LEMONDE.FR | 20.04.10 | 15h59 • Mis à jour le 21.04.10 | 09h48
La cybercriminalité est en constante évolution, mais pas seulement du point de vue technique : c’est l’un des principaux enseignements du rapport annuel de l’éditeur de logiciels de sécurité Symantec, qui dresse un panorama de l’évolution des menaces informatiques sur l’année écoulée. L’entreprise note, comme chaque année, la démultiplication des astuces techniques (comme l’utilisation de virus "uniques", adaptés à une seule attaque), mais les données recueillies montrent également que la cybercriminalité tend à respecter des cycles, qui suivent le développement de l’Internet à haut débit dans les pays.
Dans un premier temps, les pays qui développent massivement leur infrastructure d’accès au Web connaissent une importante utilisation des courriels non sollicités, ou "spam", ces messages qui peuvent tenter de convaincre l’internaute de télécharger une pièce jointe contenant un programme malveillant. Ils peuvent également inciter l’internaute à cliquer sur un lien le renvoyant sur un site Web malveillant, qui tentera d’installer un logiciel permettant soit d’espionner la machine, soit d’en prendre le contrôle.

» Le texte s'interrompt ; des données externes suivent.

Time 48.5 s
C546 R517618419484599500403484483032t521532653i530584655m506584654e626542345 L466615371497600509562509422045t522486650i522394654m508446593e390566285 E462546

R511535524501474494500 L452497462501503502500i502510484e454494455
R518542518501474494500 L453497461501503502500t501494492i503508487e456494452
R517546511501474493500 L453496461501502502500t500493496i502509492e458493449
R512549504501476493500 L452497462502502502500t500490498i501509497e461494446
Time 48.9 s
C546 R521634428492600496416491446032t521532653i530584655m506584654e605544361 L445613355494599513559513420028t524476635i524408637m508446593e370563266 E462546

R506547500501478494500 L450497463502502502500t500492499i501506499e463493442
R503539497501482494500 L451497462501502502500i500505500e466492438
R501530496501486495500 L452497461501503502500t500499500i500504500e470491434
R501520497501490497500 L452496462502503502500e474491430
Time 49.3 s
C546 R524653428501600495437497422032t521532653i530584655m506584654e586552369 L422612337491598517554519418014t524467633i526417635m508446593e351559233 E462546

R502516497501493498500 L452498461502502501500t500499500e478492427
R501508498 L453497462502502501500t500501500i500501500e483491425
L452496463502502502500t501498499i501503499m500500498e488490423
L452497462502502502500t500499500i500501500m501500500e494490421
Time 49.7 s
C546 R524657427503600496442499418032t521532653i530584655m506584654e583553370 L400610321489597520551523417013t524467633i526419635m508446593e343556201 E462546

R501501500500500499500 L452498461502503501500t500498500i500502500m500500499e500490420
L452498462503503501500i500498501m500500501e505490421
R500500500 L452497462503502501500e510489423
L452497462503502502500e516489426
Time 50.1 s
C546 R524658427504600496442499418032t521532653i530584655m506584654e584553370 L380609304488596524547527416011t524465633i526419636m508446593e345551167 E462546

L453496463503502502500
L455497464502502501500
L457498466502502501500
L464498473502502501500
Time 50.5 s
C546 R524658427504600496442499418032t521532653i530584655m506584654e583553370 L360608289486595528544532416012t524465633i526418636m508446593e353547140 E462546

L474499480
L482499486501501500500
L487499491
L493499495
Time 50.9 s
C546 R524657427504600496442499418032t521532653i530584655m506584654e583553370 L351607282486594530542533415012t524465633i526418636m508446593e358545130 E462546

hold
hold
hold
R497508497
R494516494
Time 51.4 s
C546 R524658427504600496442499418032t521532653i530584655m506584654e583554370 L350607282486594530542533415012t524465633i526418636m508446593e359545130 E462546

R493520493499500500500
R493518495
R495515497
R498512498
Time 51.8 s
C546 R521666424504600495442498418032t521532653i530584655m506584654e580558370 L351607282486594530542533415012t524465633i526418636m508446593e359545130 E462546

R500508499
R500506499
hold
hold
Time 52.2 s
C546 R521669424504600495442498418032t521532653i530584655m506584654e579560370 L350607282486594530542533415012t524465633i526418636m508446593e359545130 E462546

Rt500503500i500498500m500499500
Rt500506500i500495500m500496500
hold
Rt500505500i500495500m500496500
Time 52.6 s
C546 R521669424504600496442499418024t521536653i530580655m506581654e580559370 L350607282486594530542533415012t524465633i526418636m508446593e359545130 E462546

LE SPAM DANS LES PAYS ÉMERGENTS
Ces attaques par envoi massif de courriels se sont fortement développées au cours de l’année écoulée dans les pays qui ont rapidement déployé leur réseau Internet, comme le Brésil ou l’Inde. Dans la plupart des pays où le Web est très développé, elles sont en revanche en régression : les Etats-Unis, qui concentraient il y a quelques années 60 % des attaques de type "hameçonnage" ("phishing", le fait de tromper l’internaute en se faisant passer pour un site ou un courriel légitime), n’en représentent plus que 36 %, d’après les chiffres de Symantec. "Dans ces pays, l’internaute a évolué, estime Laurent Heslaut, responsable technologie Europe de l’entreprise. Il sait en général qu’une pièce jointe peut représenter un risque, il est plus méfiant, et il utilise davantage une version à jour de Windows ou un logiciel antivirus. Dans les pays émergents, l’utilisation de copies pirates de Windows XP, qui ne peuvent bénéficier des mises à jour de sécurité, est très répandue ; l’utilisation d’un antivirus l’est beaucoup moins."
Dans les pays très connectés, les attaques très larges, où l’on tente de piéger un très grand nombre d’internautes, semblent laisser en partie la place à des attaques très ciblées, visant par exemple une entreprise unique. Symantec a ainsi répertorié 90 000 versions différentes de Zeus, un logiciel permettant de créer un réseau d’ordinateurs zombies ("botnet") contrôlés à distance, chacune "personnalisée" et utilisée dans un but précis. Fin 2009, c’est également une attaque très ciblée qui a permis à un ou des pirates de s’introduire dans le cœur du réseau de Google : c’est grâce à un lien envoyé directement par messagerie instantanée à un employé de Google Chine que les intrus ont pu installer un logiciel-espion sur sa machine, ce qui leur a ouvert les portes du réseau.
Pour les pirates, il s’agit d’un calcul de rentabilité. Les courriels non-sollicités sont très peu ouverts ; mais sur la masse de spams envoyés – 107 milliards par jour, selon Symantec – il suffit d’un faible pourcentage d’ouverture pour que la pratique soit rentable. A l’inverse, les attaques ciblées sont plus risquées, mais potentiellement bien plus rémunératrices. Le calcul entre le risque et les bénéfices explique aussi pourquoi le nombre de grandes attaques sur les réseaux sociaux de type Facebook n’a pas explosé, même s’il est en nette augmentation. "Pour l’instant, ces attaques ne semblent pas très rémunératrices. D’après nos observations, elles sont essentiellement utilisées pour récupérer des informations sur des personnes précises, qui sont ensuite utilisées pour forger des attaques ciblées", détaille Laurent Heslau.